磁致伸缩材料的非线性本构关系

NONLINEAR CONSTITUTIVE RELATIONS FOR MAGNETOSTRICTIVE MATERIALS

给出了磁致伸缩材料的两个非线性本构关系，即标准平方型和双曲正切型．在确定一维问题的本构系数时，基于已有的实验结果，引进一个材料函数，用来描述磁致伸缩材料的压磁系数随预应力变化的关系．将非线性本构关系的理论模型计算结果与实验曲线对比，结果表明标准平方型本构关系在中低磁场下能精确地模拟实验曲线，而双曲正切型本构关系在高磁场时能反映材料的磁致应变饱和现象．讨论了标准平方型本构的一般三维情形，给出了确定本构系数的方法．

The magnetostrictive materials usually endure a coupled mechanical-magnetic field when they are in application. Their constitutive relation is essentially nonlinear. From the energy balance equation of electric-magnetic body, by means of the Faraday electric-magnetic induction law and the assumption of magnetostatic approximation, we present two nonlinear constitutive relations of magnetostrictive materials which are called Standard Square and Hyperbolic Tangent models, respectively.
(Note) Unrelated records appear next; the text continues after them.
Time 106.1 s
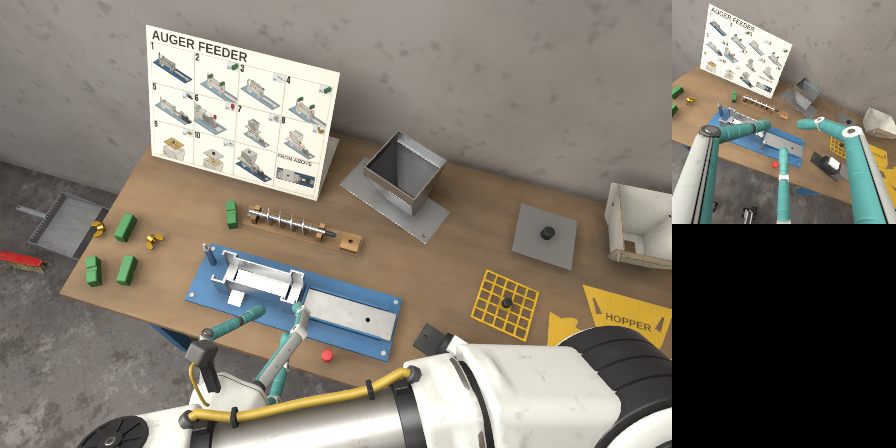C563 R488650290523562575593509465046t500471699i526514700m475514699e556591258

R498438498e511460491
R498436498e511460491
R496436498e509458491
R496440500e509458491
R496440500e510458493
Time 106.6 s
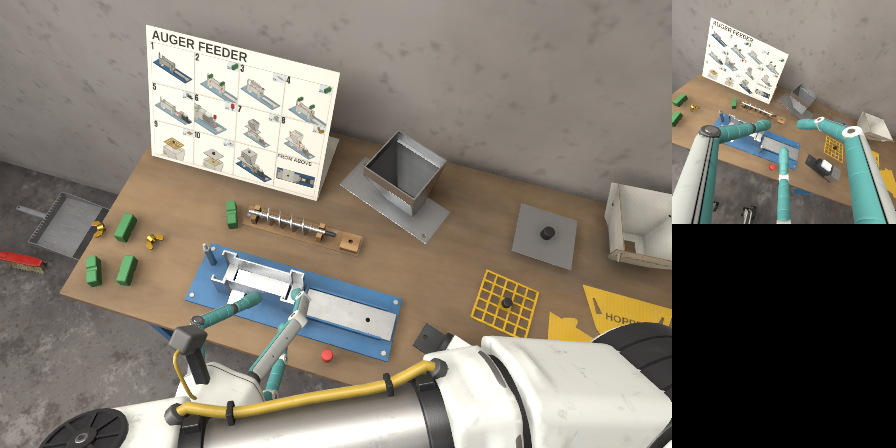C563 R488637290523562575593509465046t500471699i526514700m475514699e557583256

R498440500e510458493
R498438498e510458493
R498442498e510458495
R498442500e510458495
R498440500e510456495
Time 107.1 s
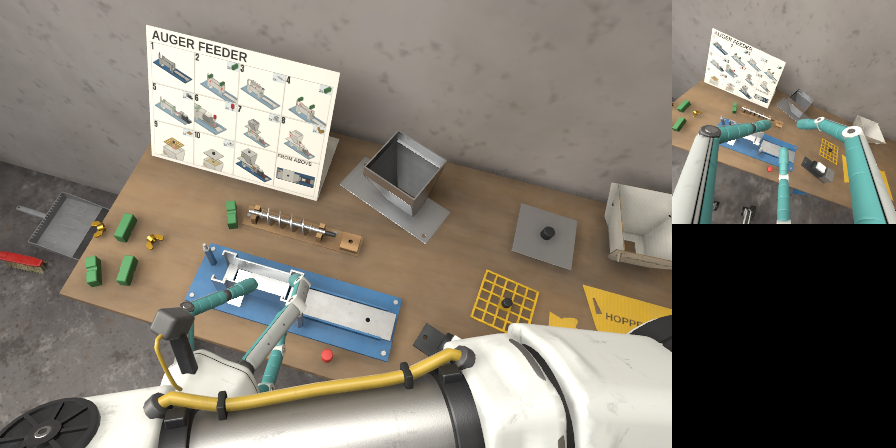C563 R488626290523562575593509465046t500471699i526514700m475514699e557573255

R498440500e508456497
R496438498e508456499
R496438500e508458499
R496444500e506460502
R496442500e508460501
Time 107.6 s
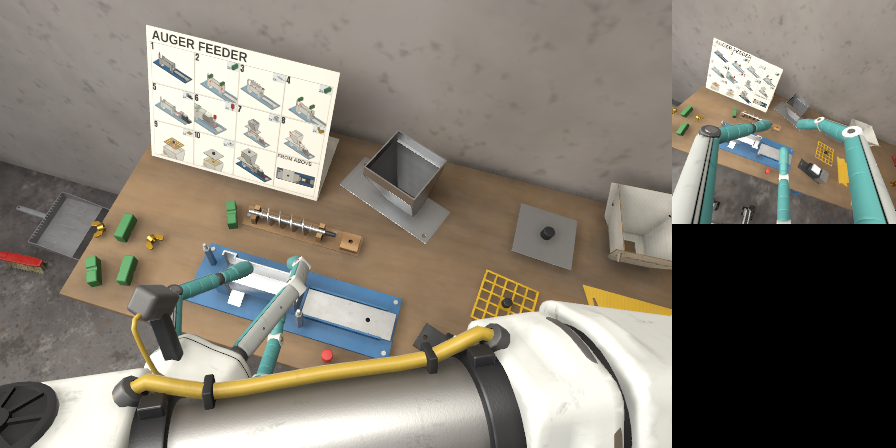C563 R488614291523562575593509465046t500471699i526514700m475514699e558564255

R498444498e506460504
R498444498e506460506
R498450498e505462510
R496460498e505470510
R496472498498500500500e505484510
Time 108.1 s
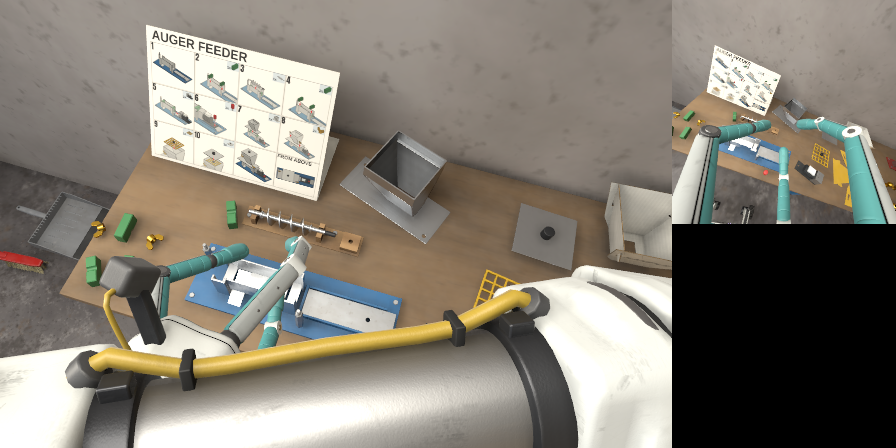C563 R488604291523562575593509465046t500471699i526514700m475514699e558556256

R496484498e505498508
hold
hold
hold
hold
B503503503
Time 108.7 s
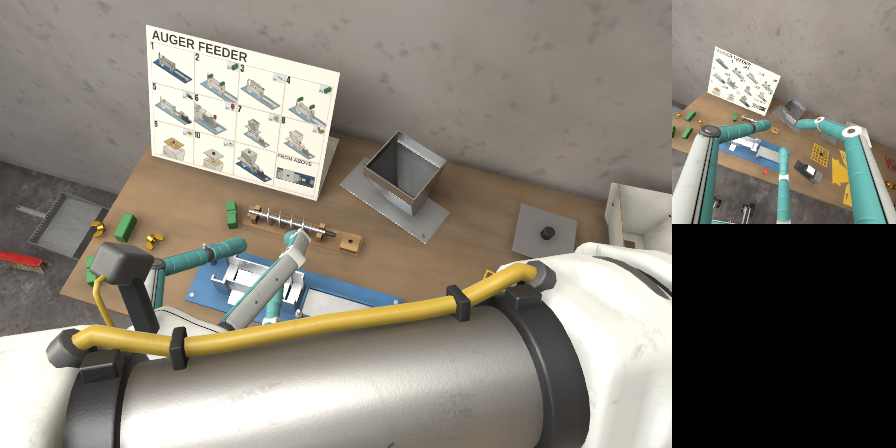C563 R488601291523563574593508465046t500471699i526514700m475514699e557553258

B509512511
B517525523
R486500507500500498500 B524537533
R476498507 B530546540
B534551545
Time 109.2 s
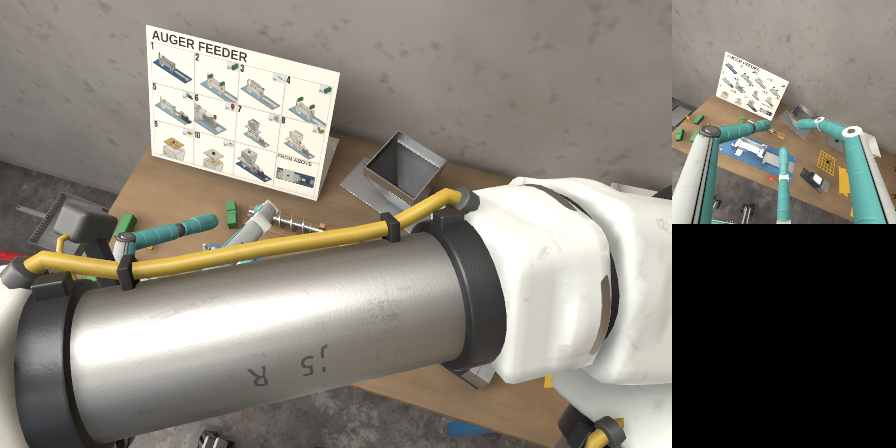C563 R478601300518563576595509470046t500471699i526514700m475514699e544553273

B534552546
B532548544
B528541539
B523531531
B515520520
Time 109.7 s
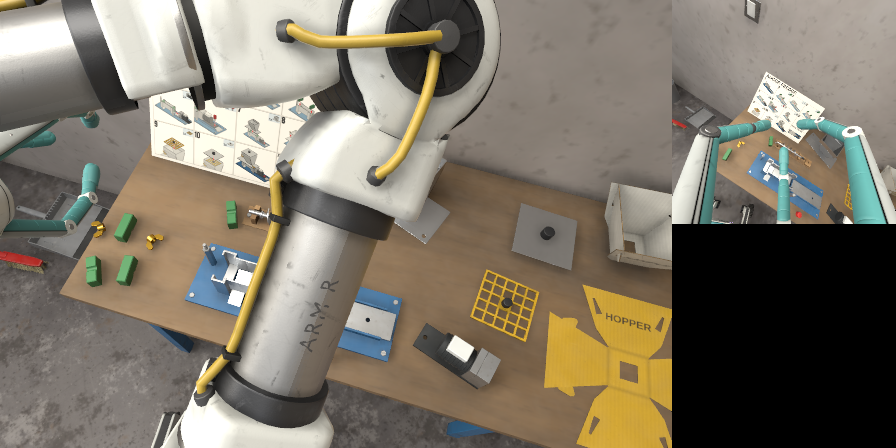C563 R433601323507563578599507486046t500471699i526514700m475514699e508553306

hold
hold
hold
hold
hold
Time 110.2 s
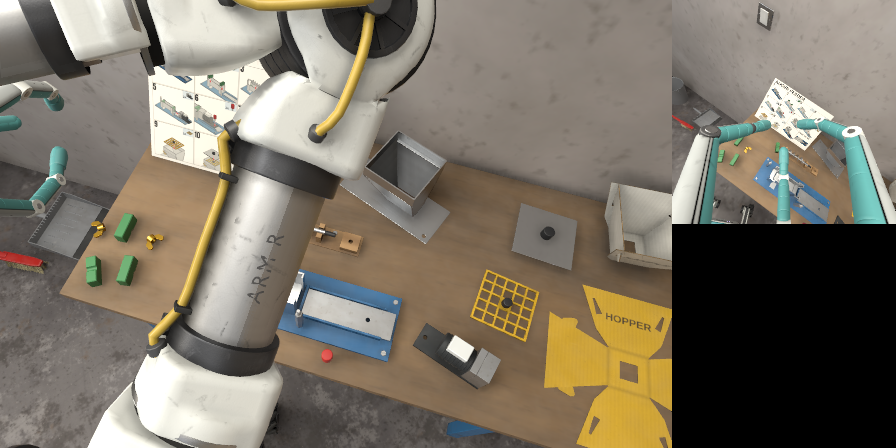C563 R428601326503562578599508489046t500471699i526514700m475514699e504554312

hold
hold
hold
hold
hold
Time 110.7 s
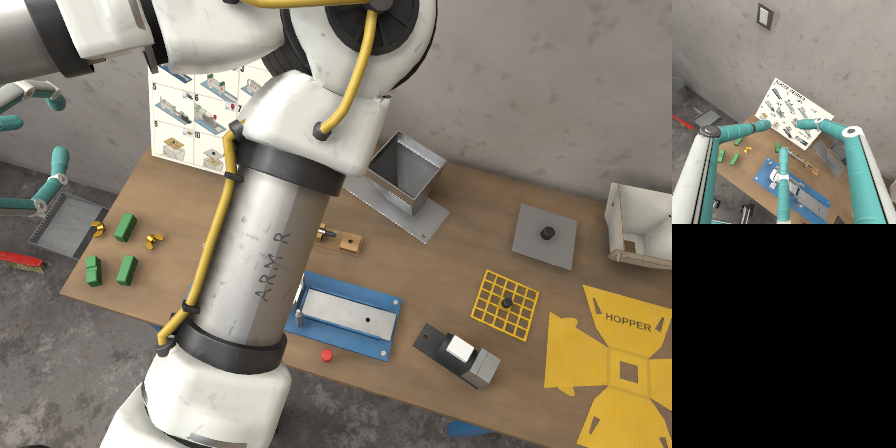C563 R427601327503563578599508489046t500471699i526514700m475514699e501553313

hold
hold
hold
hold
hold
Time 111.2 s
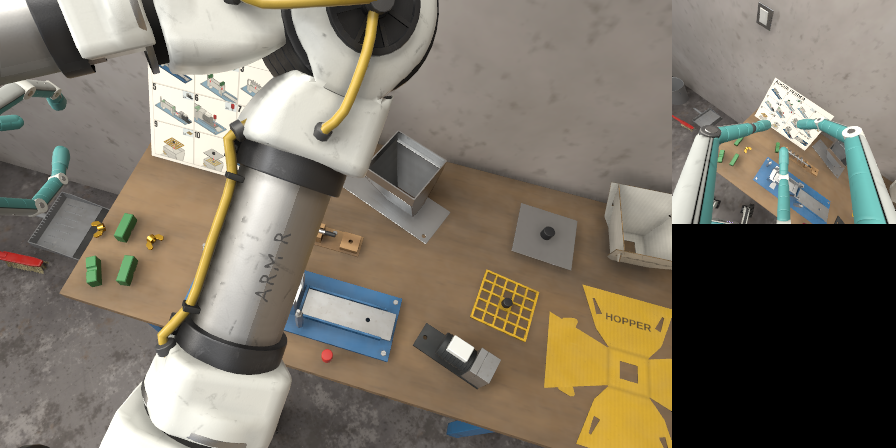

Basically, the micro-mechanism of magnetostriction can help understand the nonlinearity of magnetostrictive materials and characterize the moduli in the constitutive relation. When a magnetic field is applied, the magnetic domains will switch to the direction parallel to the external magnetic field. At the same time, the material exhibits elongation in the direction of external magnetic field. Another driving force is the external stress. Upon being applied an external load, the magnetic domains will also switch continuously to the direction perpendicular to the external force. In the meantime, magnetocrystalline anisotropy will retard the rotation of magnetic domains. Thus, the external force must be strong enough to overcome the magnetocrystalline anisotropy effect. There exist different critical stresses for different magnetostrictive materials. To characterize the moduli in the constitutive relations for the one-dimensional problem, we introduce one material function to describe the relation between the external magnetic field associated with the peak piezomagnetic coefficient and the compressive pre-stress based on the published experimental results. The accuracy of the nonlinear constitutive relations is evaluated by comparing the theoretical predictions with experimental results obtained on a Terfenol-D rod operated under both a compressive pre-stress and a bias magnetic field. Results indicate that the Standard Square constitutive relation can accurately predict the experimental results in both the low and the medium magnetic fields, while the Hyperbolic Tangent constitutive relation can reflect the trend of saturation of magnetostrictive strain in the high region of the applied magnetic field. Furthermore, we discuss the Standard Square constitutive relations of the general three-dimension case. For isotropic magnetostrictive materials, a proposed method is presented to characterize the modulus tensors.